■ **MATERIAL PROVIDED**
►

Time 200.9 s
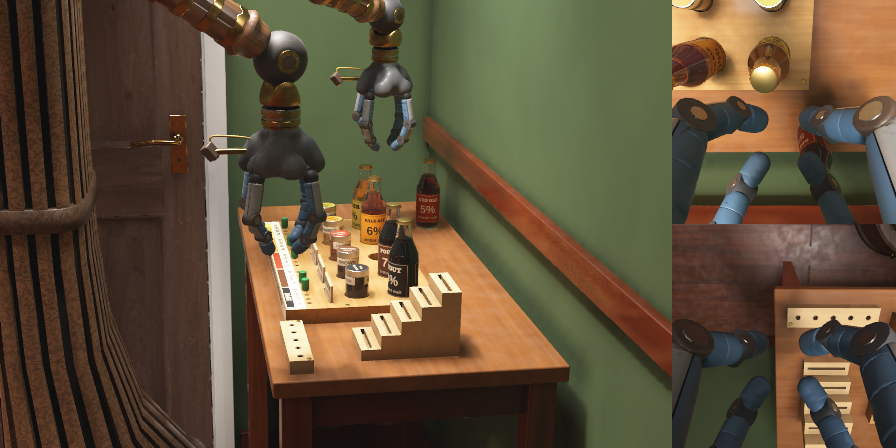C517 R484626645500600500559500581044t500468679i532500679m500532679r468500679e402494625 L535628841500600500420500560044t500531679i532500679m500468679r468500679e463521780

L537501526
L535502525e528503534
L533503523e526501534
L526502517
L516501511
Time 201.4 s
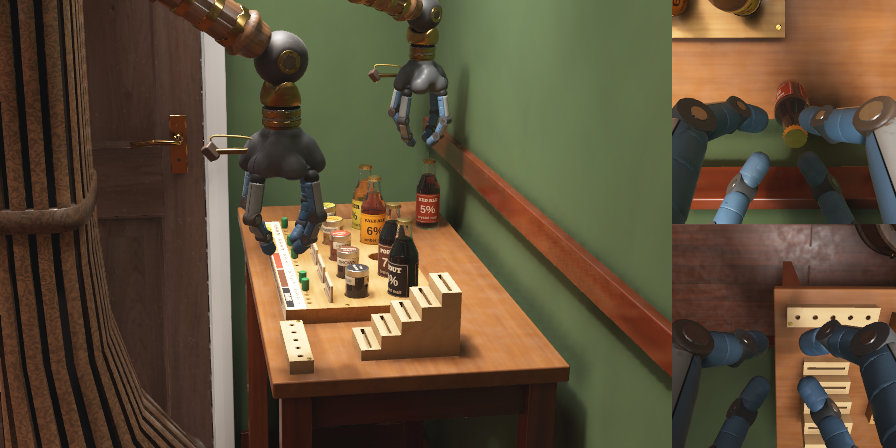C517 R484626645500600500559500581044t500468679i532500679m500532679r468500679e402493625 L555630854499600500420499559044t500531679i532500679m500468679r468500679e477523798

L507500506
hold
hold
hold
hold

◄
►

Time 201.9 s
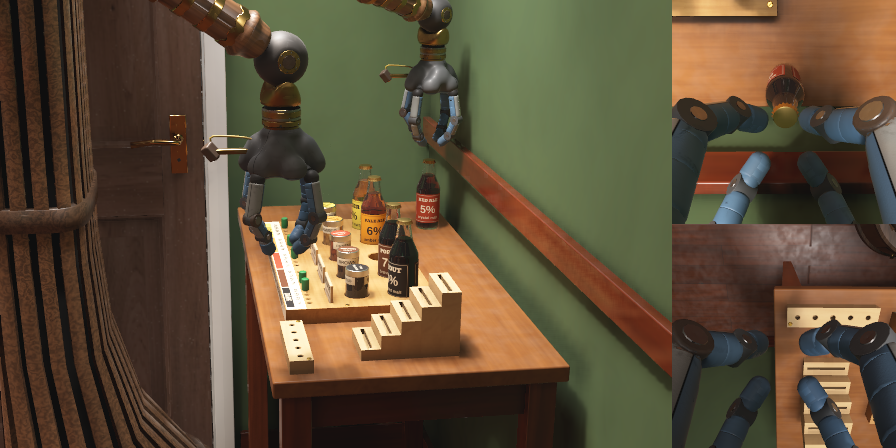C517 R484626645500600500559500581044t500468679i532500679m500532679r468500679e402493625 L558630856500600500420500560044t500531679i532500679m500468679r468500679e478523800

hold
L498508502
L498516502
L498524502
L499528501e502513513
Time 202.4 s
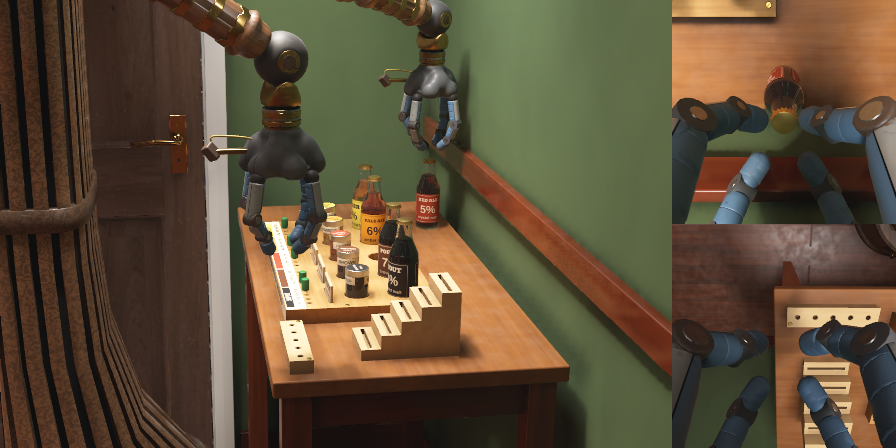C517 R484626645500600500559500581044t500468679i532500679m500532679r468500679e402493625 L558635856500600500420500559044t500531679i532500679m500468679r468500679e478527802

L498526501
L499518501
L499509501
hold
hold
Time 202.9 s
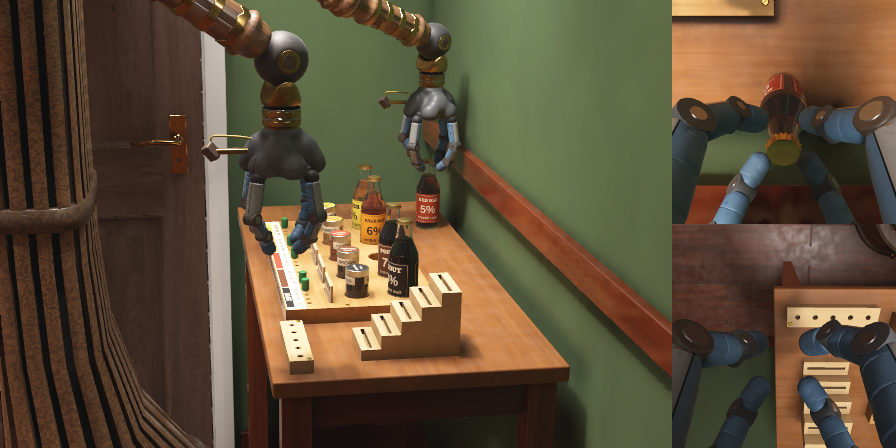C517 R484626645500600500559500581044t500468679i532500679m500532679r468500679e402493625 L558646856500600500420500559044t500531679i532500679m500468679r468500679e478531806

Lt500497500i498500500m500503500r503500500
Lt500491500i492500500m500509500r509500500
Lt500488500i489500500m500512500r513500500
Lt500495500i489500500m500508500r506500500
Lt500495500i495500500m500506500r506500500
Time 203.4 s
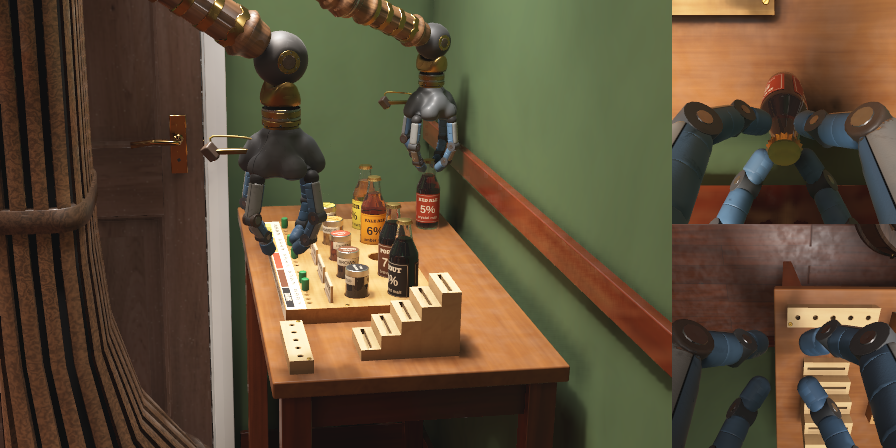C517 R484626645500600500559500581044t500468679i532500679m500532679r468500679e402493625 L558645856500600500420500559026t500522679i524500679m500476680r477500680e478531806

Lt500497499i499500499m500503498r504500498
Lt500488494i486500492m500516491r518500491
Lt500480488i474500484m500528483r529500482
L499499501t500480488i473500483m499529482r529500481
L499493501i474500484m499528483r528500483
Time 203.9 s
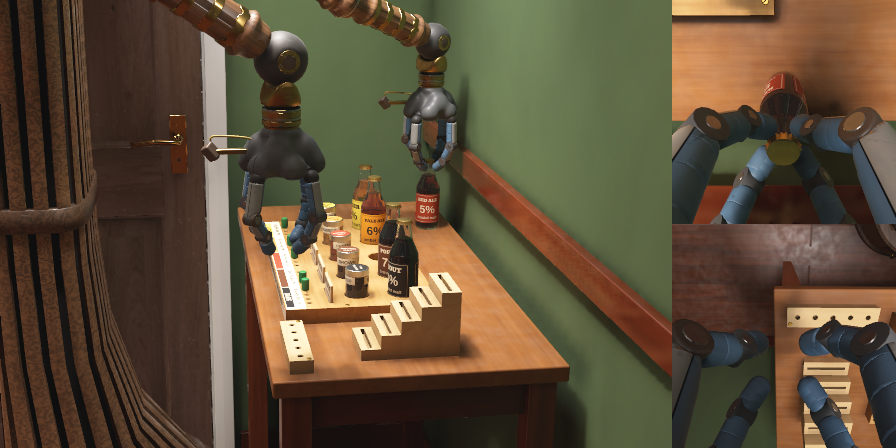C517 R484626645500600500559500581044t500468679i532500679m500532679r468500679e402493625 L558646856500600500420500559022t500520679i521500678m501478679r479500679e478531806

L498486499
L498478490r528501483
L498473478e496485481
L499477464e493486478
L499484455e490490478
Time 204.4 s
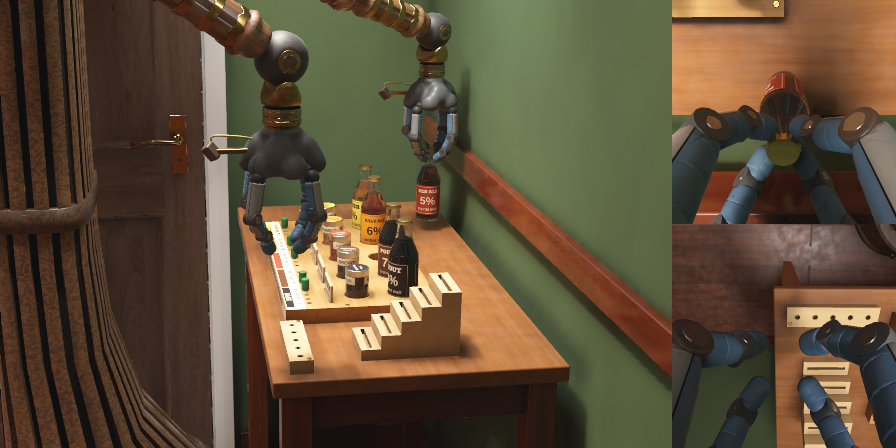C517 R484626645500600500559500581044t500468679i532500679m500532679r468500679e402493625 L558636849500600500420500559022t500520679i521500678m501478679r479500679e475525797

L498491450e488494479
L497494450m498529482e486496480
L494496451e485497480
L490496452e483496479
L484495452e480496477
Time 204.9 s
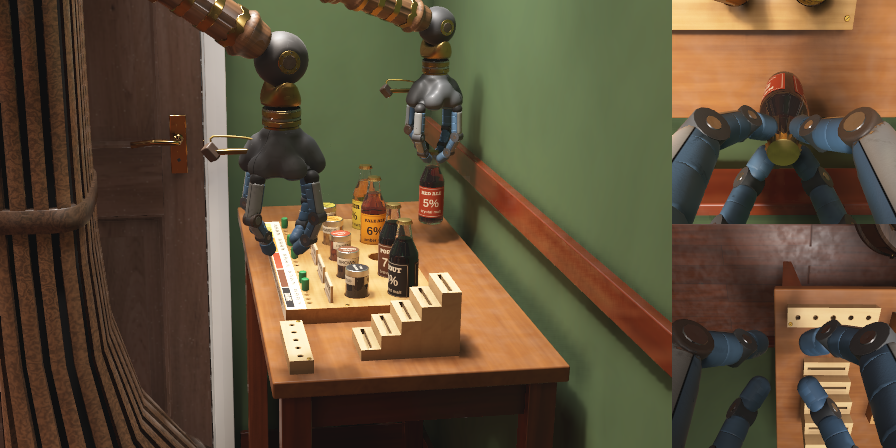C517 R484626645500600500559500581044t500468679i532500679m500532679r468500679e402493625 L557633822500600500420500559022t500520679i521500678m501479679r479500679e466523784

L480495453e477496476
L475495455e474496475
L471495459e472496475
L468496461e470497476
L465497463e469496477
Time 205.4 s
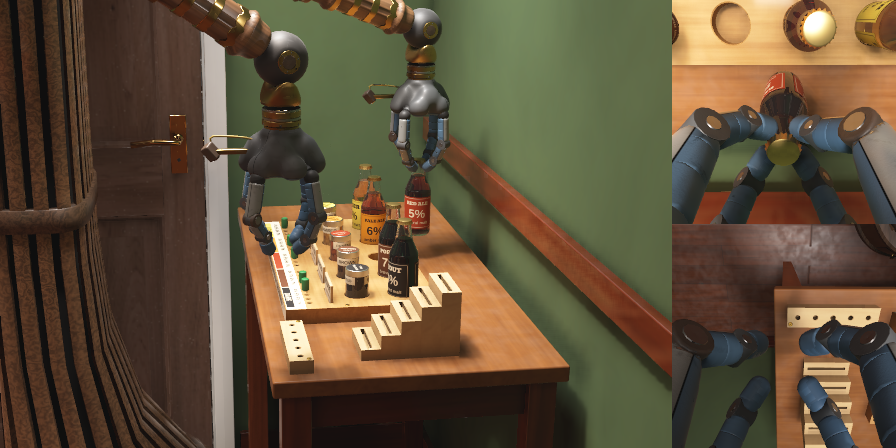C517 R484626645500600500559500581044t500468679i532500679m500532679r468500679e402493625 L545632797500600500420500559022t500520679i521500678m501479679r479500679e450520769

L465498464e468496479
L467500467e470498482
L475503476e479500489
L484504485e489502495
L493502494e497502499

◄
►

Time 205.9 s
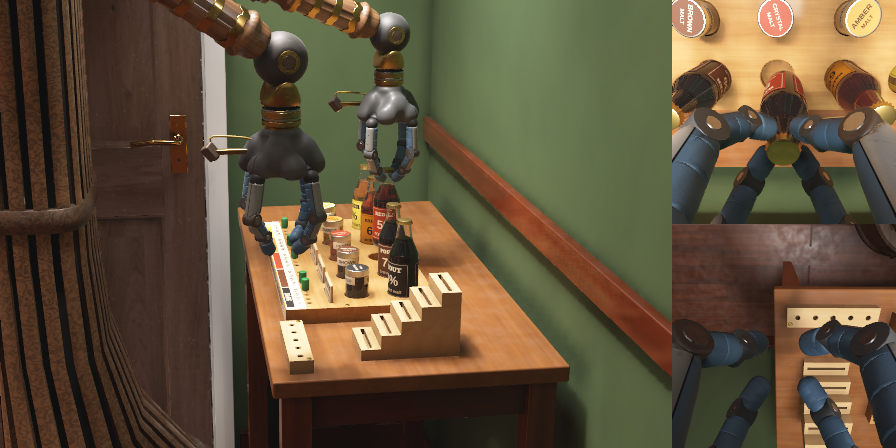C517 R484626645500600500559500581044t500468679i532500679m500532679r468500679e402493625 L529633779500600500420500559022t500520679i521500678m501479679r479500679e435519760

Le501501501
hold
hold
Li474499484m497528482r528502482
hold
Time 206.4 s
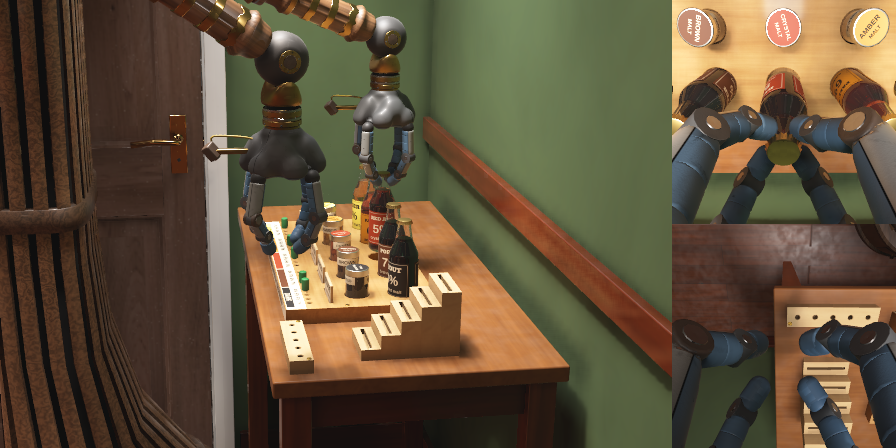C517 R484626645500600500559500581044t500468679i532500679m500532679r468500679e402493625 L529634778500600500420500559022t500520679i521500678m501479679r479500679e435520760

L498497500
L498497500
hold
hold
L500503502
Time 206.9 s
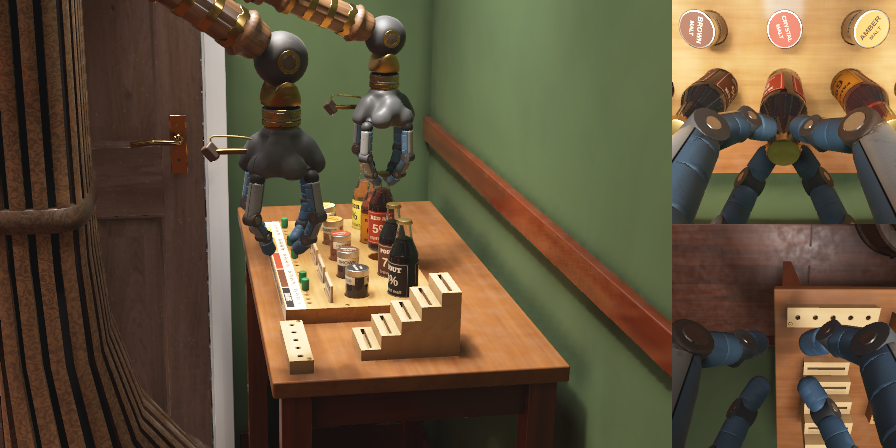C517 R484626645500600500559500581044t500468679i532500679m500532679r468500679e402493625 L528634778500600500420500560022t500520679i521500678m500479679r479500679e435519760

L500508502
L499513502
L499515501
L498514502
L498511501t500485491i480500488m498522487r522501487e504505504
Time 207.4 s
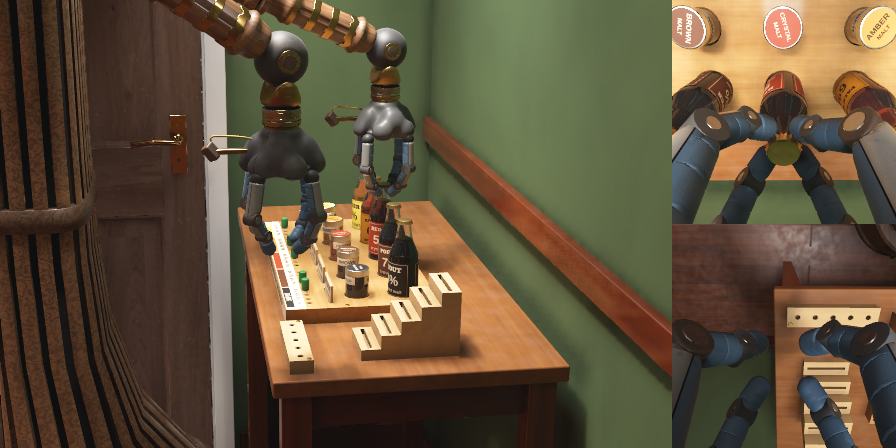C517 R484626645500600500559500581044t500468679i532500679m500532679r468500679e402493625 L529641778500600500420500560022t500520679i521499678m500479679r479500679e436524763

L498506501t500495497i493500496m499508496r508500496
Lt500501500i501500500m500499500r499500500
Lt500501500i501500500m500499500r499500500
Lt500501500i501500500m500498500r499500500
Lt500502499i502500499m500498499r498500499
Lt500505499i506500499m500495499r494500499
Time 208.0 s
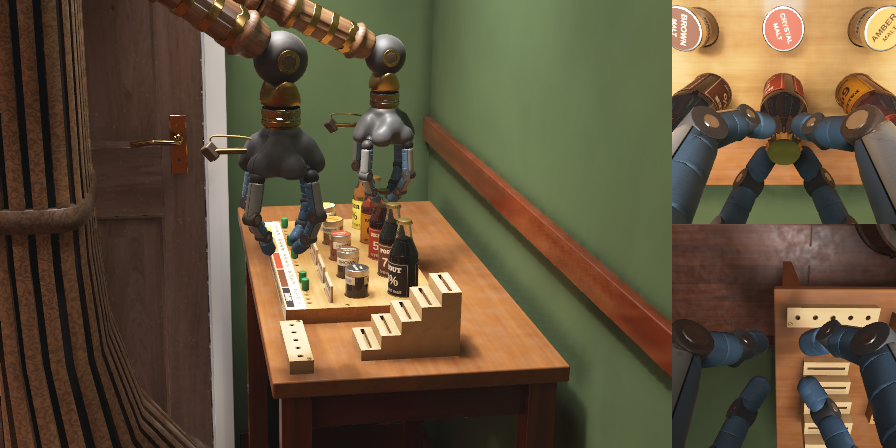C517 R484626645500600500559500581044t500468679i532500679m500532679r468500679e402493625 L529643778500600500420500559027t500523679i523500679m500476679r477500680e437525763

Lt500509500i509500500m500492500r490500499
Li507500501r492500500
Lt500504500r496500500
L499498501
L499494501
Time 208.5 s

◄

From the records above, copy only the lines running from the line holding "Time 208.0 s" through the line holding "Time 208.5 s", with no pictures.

Time 208.0 s
C517 R484626645500600500559500581044t500468679i532500679m500532679r468500679e402493625 L529643778500600500420500559027t500523679i523500679m500476679r477500680e437525763

Lt500509500i509500500m500492500r490500499
Li507500501r492500500
Lt500504500r496500500
L499498501
L499494501
Time 208.5 s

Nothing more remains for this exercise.